This picture may sound as though it’s ripped from today’s headlines. But the examples are drawn from an earlier age — specifically 1873, when the optimism of stock investors yielded suddenly to a market panic, the collapse of some of the country’s most respected banking and investment firms, and a long, crushing economic slump.

Until the economic calamity of the 1930s, the Panic of 1873 and its six-year aftermath was what Americans meant when they referred to the “Great Depression.” It was a classic bubble, born of frenzied growth in the railroad industry, which had funded long-term financial obligations with short-term debt and the issuance of grossly overvalued securities. The six-year downturn, the longest in U.S. history, like its later cousin, would leave a lasting imprint on American industry, society and politics.

No one today is forecasting such a slump. But its lessons are nonetheless relevant, especially given that both the 1870s and our current era are marked by great inequality. Chief among them is that government intervention is crucial in an economic crisis, and only decisive, strong leadership can shorten its duration and lessen its effect.
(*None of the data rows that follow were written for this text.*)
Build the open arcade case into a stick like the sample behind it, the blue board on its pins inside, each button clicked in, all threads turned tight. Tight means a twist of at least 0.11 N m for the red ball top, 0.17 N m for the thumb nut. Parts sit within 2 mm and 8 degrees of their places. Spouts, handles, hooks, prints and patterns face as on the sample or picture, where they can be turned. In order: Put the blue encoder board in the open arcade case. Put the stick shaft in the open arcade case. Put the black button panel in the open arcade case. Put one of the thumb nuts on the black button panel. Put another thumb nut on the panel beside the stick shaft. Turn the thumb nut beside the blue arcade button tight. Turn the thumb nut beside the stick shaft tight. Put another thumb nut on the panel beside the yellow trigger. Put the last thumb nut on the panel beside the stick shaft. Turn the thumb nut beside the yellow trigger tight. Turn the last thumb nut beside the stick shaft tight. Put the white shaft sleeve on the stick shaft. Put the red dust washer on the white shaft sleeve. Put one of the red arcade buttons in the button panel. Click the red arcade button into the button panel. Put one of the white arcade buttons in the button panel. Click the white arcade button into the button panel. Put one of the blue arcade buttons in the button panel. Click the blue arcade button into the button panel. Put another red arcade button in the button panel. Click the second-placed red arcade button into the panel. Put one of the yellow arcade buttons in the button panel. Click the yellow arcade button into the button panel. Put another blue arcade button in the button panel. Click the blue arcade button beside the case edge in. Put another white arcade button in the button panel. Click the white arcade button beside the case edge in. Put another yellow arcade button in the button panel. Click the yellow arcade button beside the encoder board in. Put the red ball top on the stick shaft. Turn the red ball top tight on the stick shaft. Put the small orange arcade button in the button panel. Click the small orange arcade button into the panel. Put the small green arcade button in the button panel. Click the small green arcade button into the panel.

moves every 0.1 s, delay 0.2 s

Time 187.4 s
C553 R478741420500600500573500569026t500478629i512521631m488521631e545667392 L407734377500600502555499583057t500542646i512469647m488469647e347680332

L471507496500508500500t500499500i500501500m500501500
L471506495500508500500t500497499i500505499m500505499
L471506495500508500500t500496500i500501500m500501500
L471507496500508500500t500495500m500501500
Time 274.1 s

The railroads were the first American big businesses and their leaders the first business leaders to become popular celebrities. “They have fame, for everyone has heard of their achievements; every newspaper chronicles their movements,” wrote the British diplomat James Bryce. “They have more power — that is, more opportunity of making their personal will prevail — than perhaps anyone in political life.”

Though largely forgotten today, the most influential financier within this flourishing industry was Jay Cooke. The Philadelphia banker had first won fame as a key fundraiser during the Civil War, with a preternatural talent for selling Union bonds. After the war, he became the driving force behind Northern Pacific, one of the transcontinental railroads.

As late as 1872, Cooke seemed to be at high tide. He was sought after for charitable donations of every kind and was appointed chairman of Philadelphia’s Centennial Exposition, which in 1876 would mark the 100th anniversary of the signing of the Declaration of Independence.

Behind the scenes, however, the economy was worsening, along with the prospects of Cooke & Co.

The quietly developing crisis had several causes. One was the hangover of wartime production of crops and steel, which became overproduced as demand evaporated without wartime needs. Farmers and railroad operators alike were left heavily indebted.

In the spring of 1873, financial panics swept through Berlin, Vienna, Paris and London. These not only signaled the dangers of stock market manipulation and of overexpansion in the face of shrinking industrial demand, but hampered the ability of those markets, previously reliable buyers of U.S. farm goods and railroad securities, to absorb the flow of American goods and stock.

All of this contributed to a loss of confidence in the main drivers of the postwar expansion, the railroads. The biggest threat to stability was the condition of Northern Pacific, which had borrowed more than $1.5 million from Cooke & Co., yet had virtually no means of repaying the loan. Cooke’s chances of unloading Northern Pacific securities on investors abroad were shrinking fast, with one German newspaper reporting that an American railroad bond would not sell in Europe “even if signed by an angel of Heaven.”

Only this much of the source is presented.